An example may be ".NetTier config section".
<configSections>
<section name="netTiersService" type="Something.DataAccessLayer.Bases.NetTiersServiceSection, Something.DataAccessLayer" allowDefinition="MachineToApplication" restartOnExternalChanges="true" />
Microsoft.Practices.EnterpriseLibrary.Data, Version=2.0.0.0, Culture=neutral, PublicKeyToken=null"/>
</configSections>
<netTiersService defaultProvider="SqlNetTiersProvider">
<providers>
<add name="SqlNetTiersProvider" type="Something.DataAccessLayer.SqlClient.SqlNetTiersProvider, Something.DataAccessLayer.SqlClient" connectionStringName="SomethingConnectionString" useStoredProcedure="false" providerInvariantName="System.Data.SqlClient"/>
</providers>
</netTiersService>
Replicating the same error in Development Environment:
After doing a bit of googling I soon realised the above piece of code requires <trust level ="Full"/>
Probably the web hosting provider is running the application in "Medium" trust level and its causing the issue.
To successfully replicate the same error in development environment I added <trust level="Medium"> in my web.config.
<system.web>
<trust level="Medium"/>
...
</system.web>
This made life easier to solve the issue when I replicated the same error in the dev environment.
Solution
To fix the issue I used WebConfigurationManager.GetSection instead of WebConfigurationManager.OpenWebConfiguration which runs fine in the trust level "Medium". Here is the code.
ConfigurationSection ntsSection = (ConfigurationSection)WebConfigurationManager.GetSection("netTiersService");
also needed to add the requiredPermission = "false" attribute in web.config files in the section name "netTierService".

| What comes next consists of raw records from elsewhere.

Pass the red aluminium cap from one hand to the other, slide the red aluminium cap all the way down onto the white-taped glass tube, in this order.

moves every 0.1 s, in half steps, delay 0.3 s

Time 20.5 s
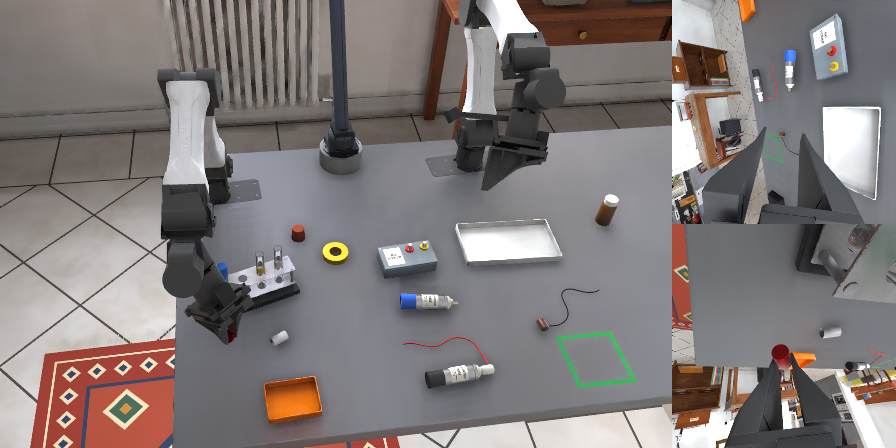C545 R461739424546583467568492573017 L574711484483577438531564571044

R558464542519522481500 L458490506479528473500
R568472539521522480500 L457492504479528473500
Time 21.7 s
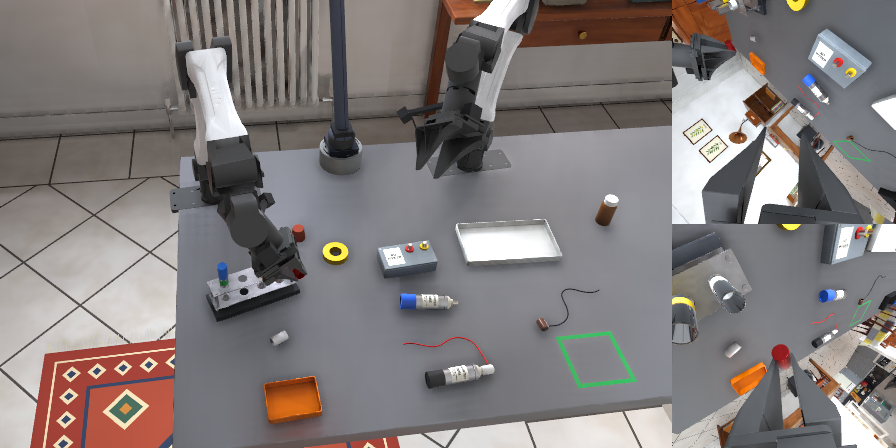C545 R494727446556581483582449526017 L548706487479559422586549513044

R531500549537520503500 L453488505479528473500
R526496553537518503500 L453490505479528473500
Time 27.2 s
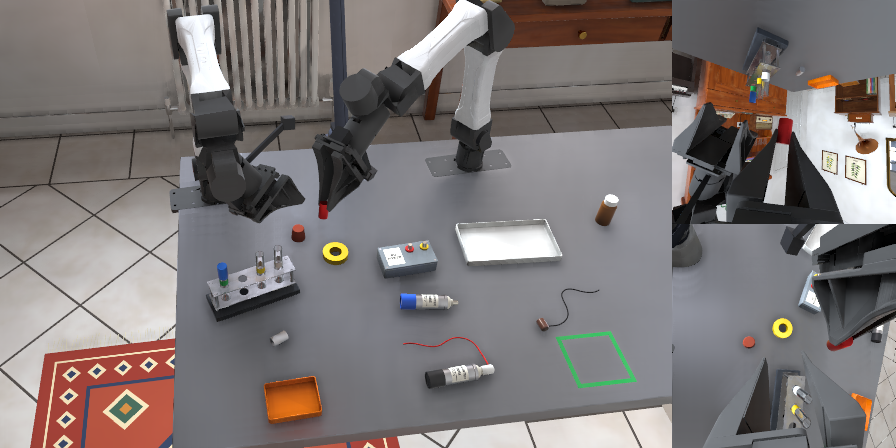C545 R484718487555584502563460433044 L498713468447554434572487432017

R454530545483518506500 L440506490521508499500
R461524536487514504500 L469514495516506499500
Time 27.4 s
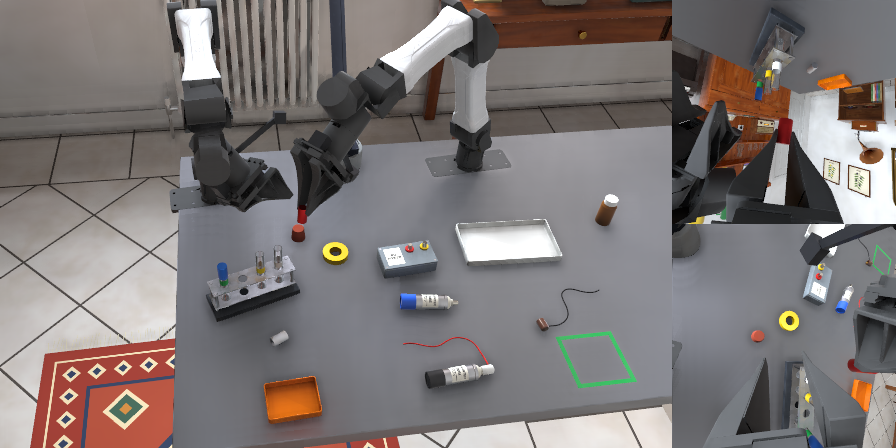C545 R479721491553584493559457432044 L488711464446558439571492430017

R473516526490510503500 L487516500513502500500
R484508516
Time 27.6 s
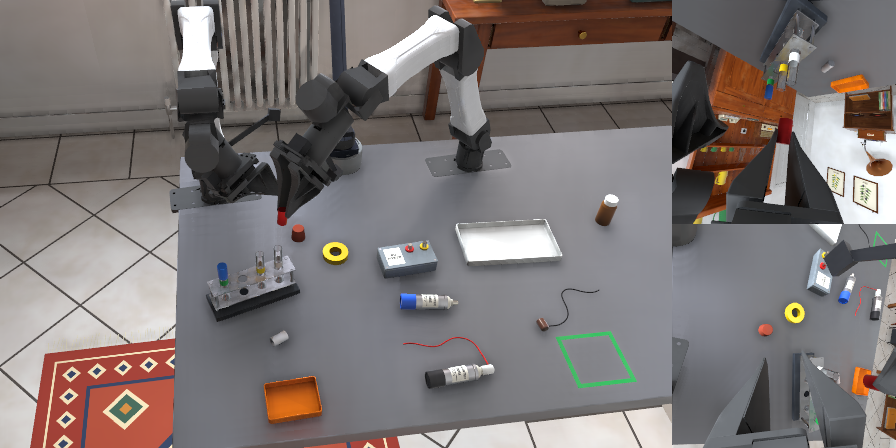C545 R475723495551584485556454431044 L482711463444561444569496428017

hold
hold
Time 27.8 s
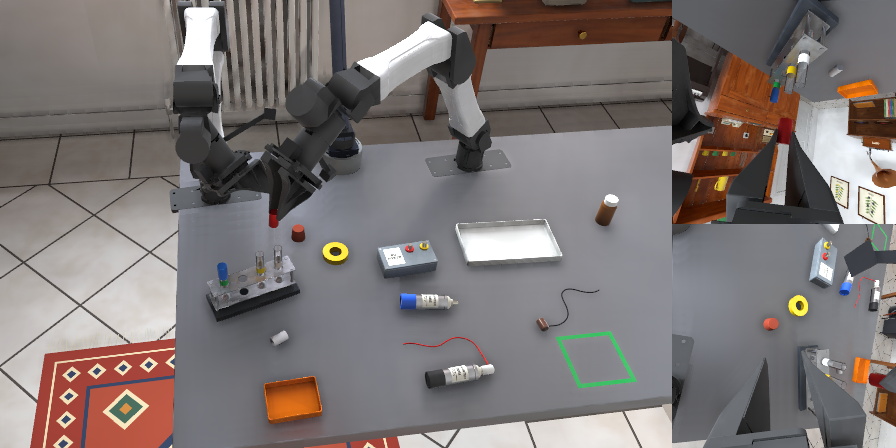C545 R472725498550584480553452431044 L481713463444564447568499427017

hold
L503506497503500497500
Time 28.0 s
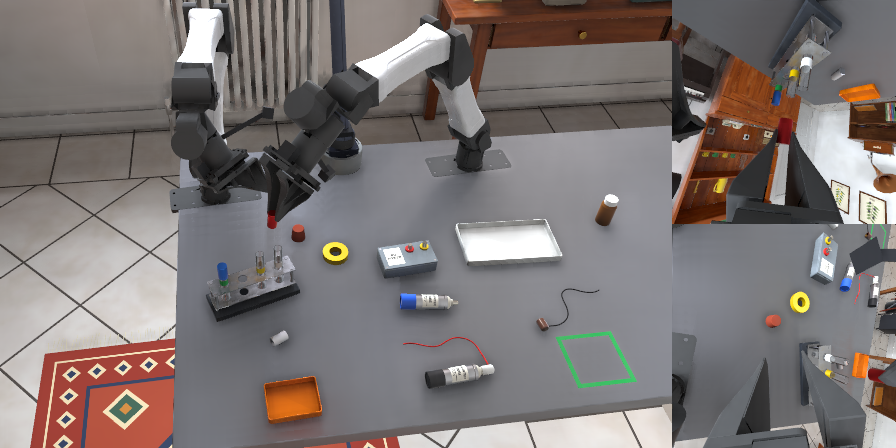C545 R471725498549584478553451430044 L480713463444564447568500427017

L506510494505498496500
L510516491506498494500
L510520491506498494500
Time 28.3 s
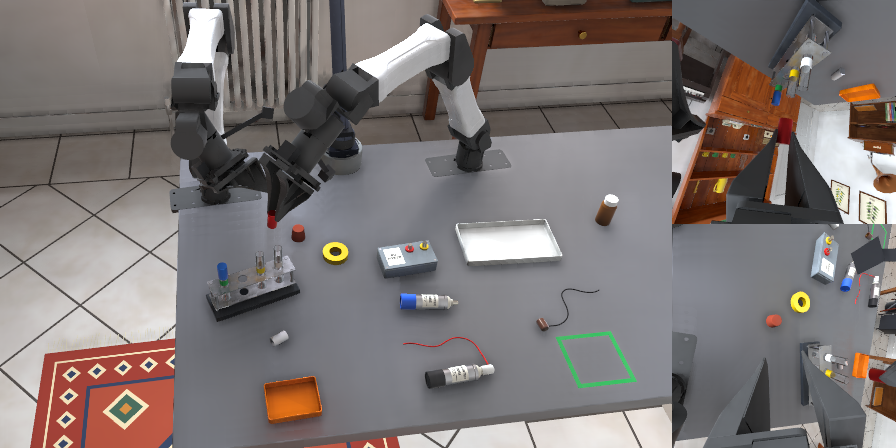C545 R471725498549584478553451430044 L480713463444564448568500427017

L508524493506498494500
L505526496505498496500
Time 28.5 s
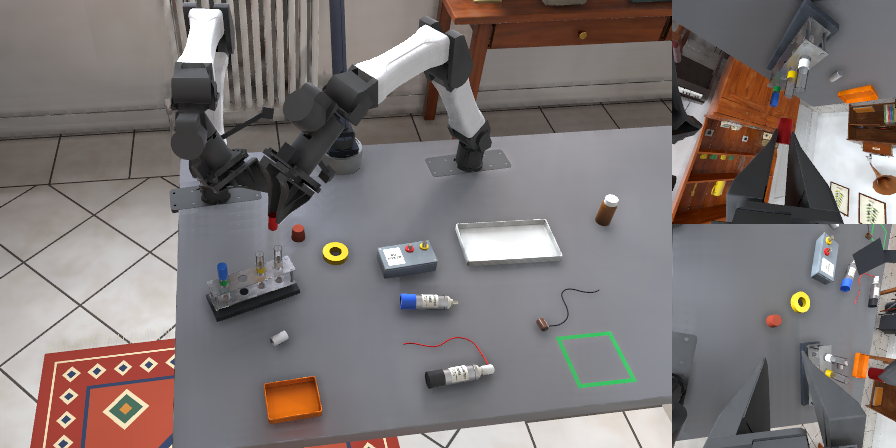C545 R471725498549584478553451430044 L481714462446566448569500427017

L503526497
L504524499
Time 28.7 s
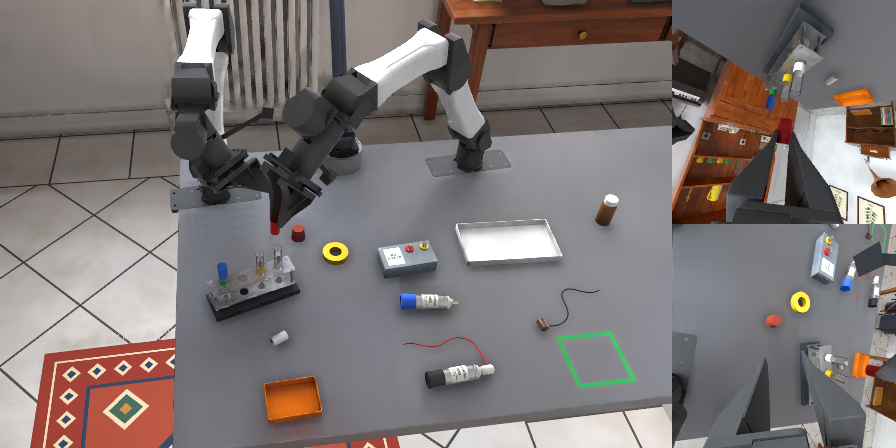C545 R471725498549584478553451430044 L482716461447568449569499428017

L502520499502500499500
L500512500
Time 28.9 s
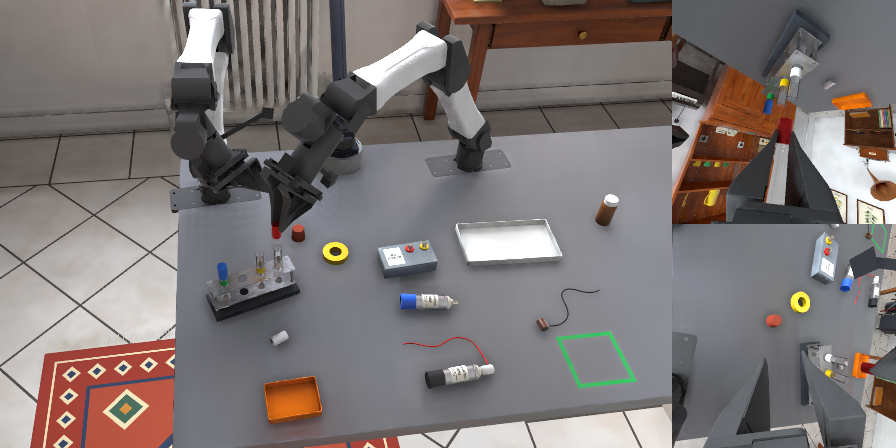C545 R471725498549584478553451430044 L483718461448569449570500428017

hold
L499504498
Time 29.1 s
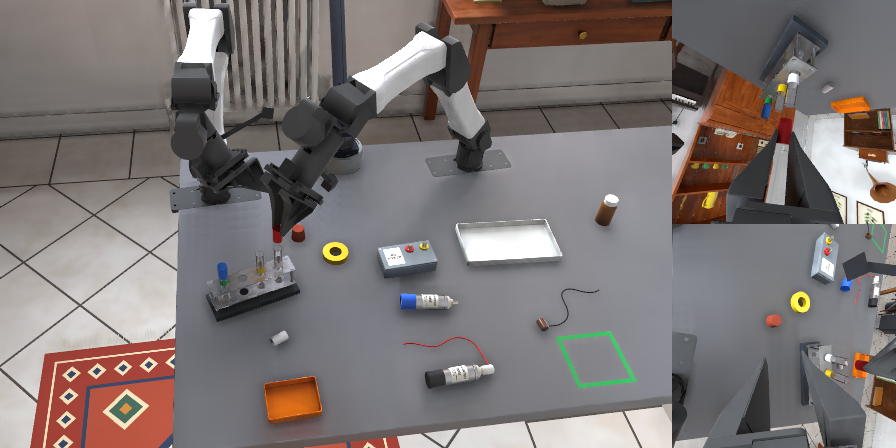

<section name="netTiersService" type="Something.DataAccessLayer.Bases.NetTiersServiceSection, Something.DataAccessLayer" allowDefinition="MachineToApplication" restartOnExternalChanges="true" requirePermission="false"/>
Conclusion
Bottom line is if we want to load the providers using the WebConfigurationManager in a medium trust mode, we need to make sure that we use "System.Configuration.WebConfigurationManager.GetSection" Method instead of "System.Configuration.WebConfigurationManager.OpenWebConfiguration" method. And make sure the section node has requiredPermission="false" defined. This should work in Medium Trust Level.